COMMERCIAL, INDUSTRIAL AND AGRICULTURAL CONGRESS: Representations about work and the worker (1928-1930)
Commercial Congress; Producing Classes; Work; Worker; Professional education; Commercial Association
This dissertation has as its object of study the speeches of the Minas Gerais elites or producing classes at the Commercial, Industrial, and Agricultural Congress of Belo Horizonte, held in 1928. At the Congress, the theses about the increase the involvement of the State were discussed, in which Professional Education figured as a debated thesis. To identify and analyze the representations about work and the worker, in these speeches, the documentary research methodology was used. As such. It took as sources the newspapers of trade associations, newspapers of the time, as well as the minutes of the directors and records of the trade associations from Belo Horizonte and Juiz de Fora, organizers of the Class Congresses in the period in question. To analyze the discourses of the producing classes, the theoretical-methodological intersection of Cultural History with the History of Education was proposed. Thus, an analysis of the sources was developed, associating the notions of representations, by Roger Chartier, and strategy and tactics, by Michel de Certeau, to capture such notions present in the discourses of economic and political elites. Therefore, it is documental and bibliographic research.

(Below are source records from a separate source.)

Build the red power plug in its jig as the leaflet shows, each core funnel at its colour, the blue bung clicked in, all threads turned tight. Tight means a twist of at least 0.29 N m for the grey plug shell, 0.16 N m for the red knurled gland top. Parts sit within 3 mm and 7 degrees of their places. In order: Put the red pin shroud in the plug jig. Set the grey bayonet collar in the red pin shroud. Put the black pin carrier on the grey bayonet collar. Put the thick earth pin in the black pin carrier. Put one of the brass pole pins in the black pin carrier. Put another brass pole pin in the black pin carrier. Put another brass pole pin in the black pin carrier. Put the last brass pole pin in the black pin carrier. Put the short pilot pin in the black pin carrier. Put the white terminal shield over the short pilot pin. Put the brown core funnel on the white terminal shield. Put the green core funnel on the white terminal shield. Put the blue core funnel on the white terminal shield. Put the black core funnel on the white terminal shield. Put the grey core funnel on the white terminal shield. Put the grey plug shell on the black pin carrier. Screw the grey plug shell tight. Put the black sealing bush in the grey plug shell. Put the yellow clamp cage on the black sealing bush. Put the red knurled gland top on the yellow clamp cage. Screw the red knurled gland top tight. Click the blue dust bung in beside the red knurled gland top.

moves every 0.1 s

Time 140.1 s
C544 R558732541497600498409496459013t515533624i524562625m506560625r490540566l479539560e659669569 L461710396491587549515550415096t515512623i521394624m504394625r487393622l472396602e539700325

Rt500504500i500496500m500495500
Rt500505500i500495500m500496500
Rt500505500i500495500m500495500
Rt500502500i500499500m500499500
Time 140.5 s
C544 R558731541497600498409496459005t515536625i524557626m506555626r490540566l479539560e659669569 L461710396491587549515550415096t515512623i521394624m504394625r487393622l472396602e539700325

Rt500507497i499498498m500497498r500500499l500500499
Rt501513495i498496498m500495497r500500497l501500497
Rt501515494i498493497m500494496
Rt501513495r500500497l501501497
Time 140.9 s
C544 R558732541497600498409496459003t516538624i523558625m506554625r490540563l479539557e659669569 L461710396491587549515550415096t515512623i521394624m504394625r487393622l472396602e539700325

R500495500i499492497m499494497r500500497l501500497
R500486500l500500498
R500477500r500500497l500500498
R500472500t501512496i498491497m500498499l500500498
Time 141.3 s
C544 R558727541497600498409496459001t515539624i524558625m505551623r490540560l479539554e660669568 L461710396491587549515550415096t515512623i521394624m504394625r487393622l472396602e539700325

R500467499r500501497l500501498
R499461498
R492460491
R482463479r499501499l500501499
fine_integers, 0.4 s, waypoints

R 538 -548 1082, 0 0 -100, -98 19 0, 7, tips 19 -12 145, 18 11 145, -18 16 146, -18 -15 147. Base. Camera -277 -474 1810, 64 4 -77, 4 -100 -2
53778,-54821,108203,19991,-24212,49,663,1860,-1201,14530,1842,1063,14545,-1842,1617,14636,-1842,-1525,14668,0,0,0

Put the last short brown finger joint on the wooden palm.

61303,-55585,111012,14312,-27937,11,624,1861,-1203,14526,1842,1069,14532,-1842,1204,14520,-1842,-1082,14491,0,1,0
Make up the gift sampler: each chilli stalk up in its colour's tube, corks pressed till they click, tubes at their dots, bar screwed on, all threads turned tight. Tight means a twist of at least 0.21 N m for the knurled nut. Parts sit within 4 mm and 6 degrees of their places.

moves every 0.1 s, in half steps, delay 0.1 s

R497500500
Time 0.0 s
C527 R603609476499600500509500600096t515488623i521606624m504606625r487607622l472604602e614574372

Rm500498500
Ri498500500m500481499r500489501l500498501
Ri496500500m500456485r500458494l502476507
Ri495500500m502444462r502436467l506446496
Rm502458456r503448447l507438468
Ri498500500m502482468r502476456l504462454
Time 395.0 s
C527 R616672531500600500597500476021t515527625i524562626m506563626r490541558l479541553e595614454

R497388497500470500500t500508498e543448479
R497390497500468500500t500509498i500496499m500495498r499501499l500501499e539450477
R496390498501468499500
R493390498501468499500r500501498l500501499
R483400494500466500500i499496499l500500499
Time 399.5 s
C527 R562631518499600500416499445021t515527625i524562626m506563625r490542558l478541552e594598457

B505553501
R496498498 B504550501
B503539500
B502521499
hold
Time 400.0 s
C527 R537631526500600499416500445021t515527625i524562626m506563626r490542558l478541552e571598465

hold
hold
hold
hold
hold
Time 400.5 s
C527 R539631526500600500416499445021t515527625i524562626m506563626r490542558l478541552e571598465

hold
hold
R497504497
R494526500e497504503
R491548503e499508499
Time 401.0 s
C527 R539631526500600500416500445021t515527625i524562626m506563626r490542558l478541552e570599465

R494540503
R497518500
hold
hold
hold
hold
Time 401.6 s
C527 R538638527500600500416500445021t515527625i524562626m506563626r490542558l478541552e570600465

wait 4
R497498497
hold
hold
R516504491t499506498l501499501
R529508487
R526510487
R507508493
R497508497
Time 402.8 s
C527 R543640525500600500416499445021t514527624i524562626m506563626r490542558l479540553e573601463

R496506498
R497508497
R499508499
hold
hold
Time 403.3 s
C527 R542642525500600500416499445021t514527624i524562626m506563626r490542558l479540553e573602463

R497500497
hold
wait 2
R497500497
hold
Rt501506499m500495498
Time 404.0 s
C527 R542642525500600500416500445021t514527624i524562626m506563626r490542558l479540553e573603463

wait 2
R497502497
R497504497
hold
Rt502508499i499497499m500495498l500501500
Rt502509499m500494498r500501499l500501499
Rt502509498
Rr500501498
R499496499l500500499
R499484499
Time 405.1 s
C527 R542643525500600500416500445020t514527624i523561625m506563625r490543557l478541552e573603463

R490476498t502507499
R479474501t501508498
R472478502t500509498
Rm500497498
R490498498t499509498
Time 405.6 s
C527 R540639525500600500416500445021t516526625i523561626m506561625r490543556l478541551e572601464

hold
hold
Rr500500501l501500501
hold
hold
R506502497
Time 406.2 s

As a result, it was found that in the 28th Congress, professional education was used as a strategy, employed by the producing classes, to radiate a new representation of work, linked to Taylorism and Americanism. It was also verified the tactics of the producing classes and their versatility to aggregate the discourse of the engineer and sanitarian to infiltrate the state bureaucratic and political apparatus and thus minimize the direct conflict with workers to make their interests prevail through the State.